Gish v. Brown
Gish v. Brown
Opinion of the Court
If the deed of March 4, 1882, from John S. Gish to his son Henry B. Gish, the plaintiff, for the land in controversy, had been admitted without competent evidence of its execution and delivery, there would be some merit in the first specification of error, but such was not the fact. The execution of the deed was not seriously questioned, and the testimony as to its delivery, as claimed by the plaintiff, was quite sufficient to justify the submission of that question to the jury. There was, therefore no error in admitting the deed in connection with the testimony as to those facts. Nor was there any error in admitting the testimony complained of in the second to fourth specifications inclusive. It requires no argument to show that it was both competent and relevant to the issue. It tended to show title in the plaintiff.
Without reciting or summarizing the testimony referred to, it is sufficient to say that it was fairly submitted to the jury, with full, correct and adequate instructions as to its effect, etc., and the verdict has, by necessary implication, established the facts that the deed in question was duly executed and properly delivered.
There is no error in the learned judge’s answer to defendant’s third point for charge, referred to in the fifth and sixth specifications; nor, in that part of his charge recited in the seventh specification. The eighth specification is not according to rule and is therefore dismissed.

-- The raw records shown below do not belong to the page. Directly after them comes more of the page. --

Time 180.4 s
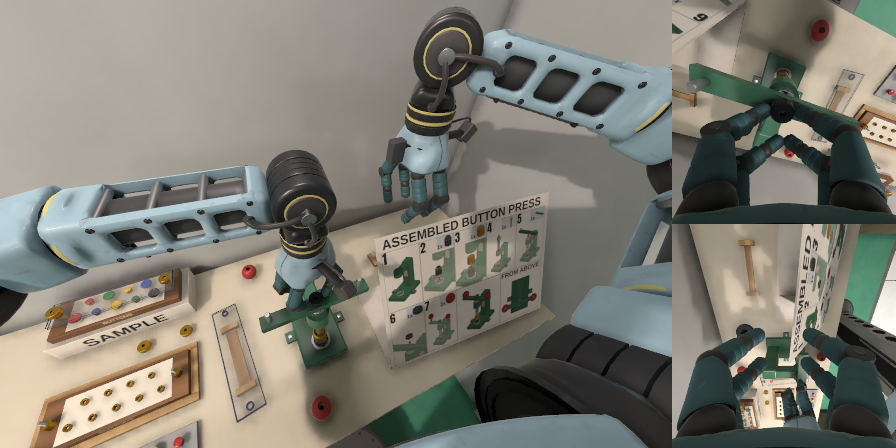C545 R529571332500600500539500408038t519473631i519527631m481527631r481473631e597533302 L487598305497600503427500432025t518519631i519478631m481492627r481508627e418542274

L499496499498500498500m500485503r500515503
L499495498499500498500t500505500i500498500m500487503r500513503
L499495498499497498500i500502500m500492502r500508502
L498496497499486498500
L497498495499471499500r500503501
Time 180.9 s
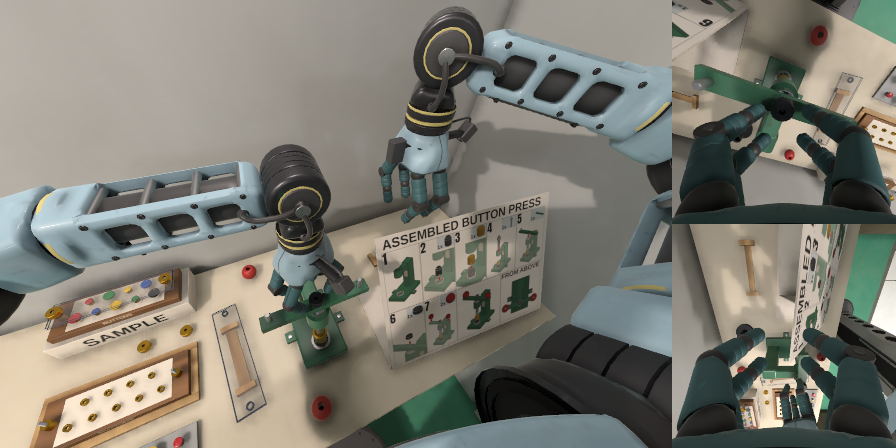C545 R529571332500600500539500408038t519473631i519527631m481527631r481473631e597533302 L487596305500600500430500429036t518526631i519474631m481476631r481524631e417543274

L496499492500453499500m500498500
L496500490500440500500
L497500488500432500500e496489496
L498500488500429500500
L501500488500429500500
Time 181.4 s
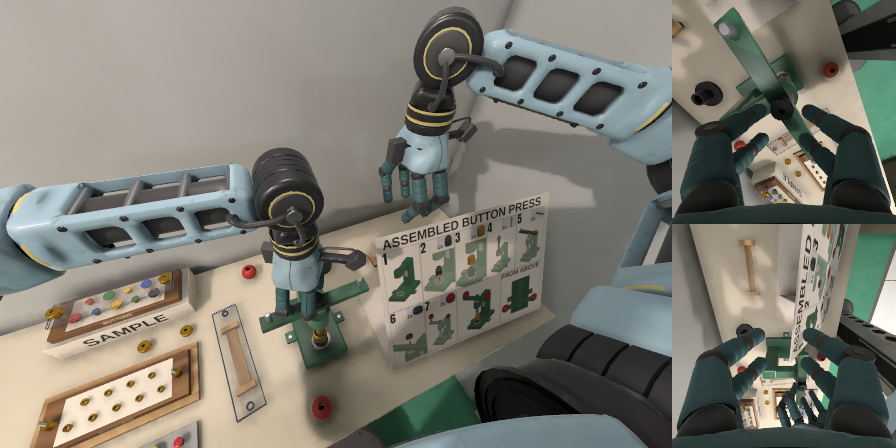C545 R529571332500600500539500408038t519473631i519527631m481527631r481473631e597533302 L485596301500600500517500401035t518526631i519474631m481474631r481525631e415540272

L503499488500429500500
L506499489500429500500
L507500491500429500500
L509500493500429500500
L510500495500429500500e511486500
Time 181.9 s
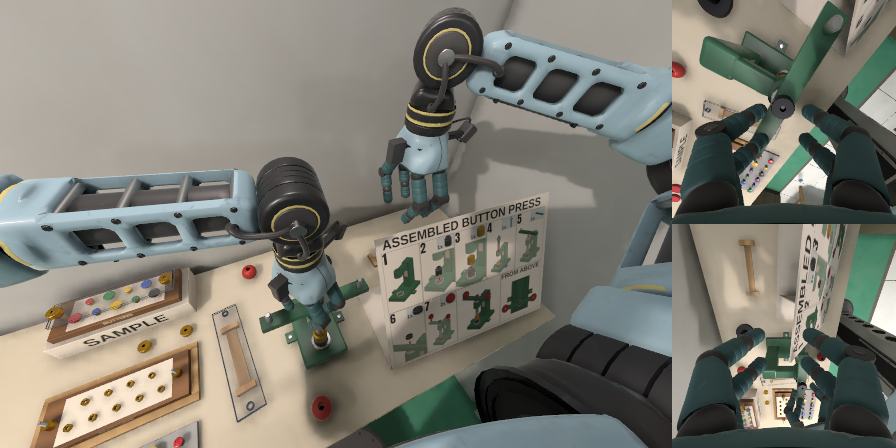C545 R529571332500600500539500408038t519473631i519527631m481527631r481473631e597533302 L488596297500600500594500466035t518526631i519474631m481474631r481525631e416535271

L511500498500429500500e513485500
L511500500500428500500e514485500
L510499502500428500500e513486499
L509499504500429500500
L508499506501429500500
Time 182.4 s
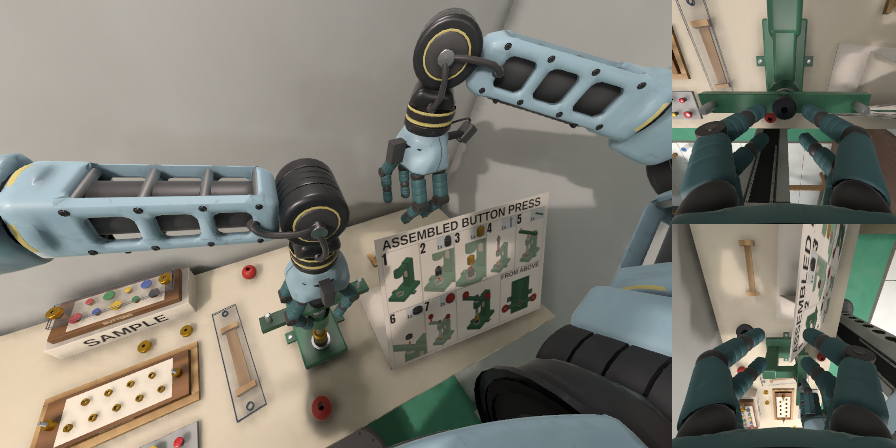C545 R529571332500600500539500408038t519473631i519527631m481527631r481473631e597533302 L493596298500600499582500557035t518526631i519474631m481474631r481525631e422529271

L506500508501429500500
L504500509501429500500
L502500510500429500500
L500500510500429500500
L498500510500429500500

We find nothing in either of the assignments of error that requires extended comment.
Judgment affirmed.
Reference
- Full Case Name
- H. B. Gish v. Jacob Brown
- Cited By
- 13 cases
- Status
- Published
- Syllabus
- Ejectment—Deed—Delivery—Evidence. A deed to the plaintiff by his father is properly admissible in evidence in an action of ejectment, where it has been proved that it was properly executed and delivered by the father in his lifetime to a friend, with words indicating an intent to convey the land to his son, and that after the father’s death the person having the custody of the deed gave it to his attorney,1 who delivered it to plaintiff. Where the grantor delivers a deed to a third person with absolute direction to hold until the grantor’s death, and then to deliver the deed to the grantee, who is grantor’s son, a delivery to the son by the custodian of the deed after the grantor’s death will pass title to the son. Practice, S. 0.—Assignments of error—Evidence. An assignment of error to the exclusion of testimony will not be considered where the assignment fails to set forth the offer, the objections thereto, and the ruling of the court thereon.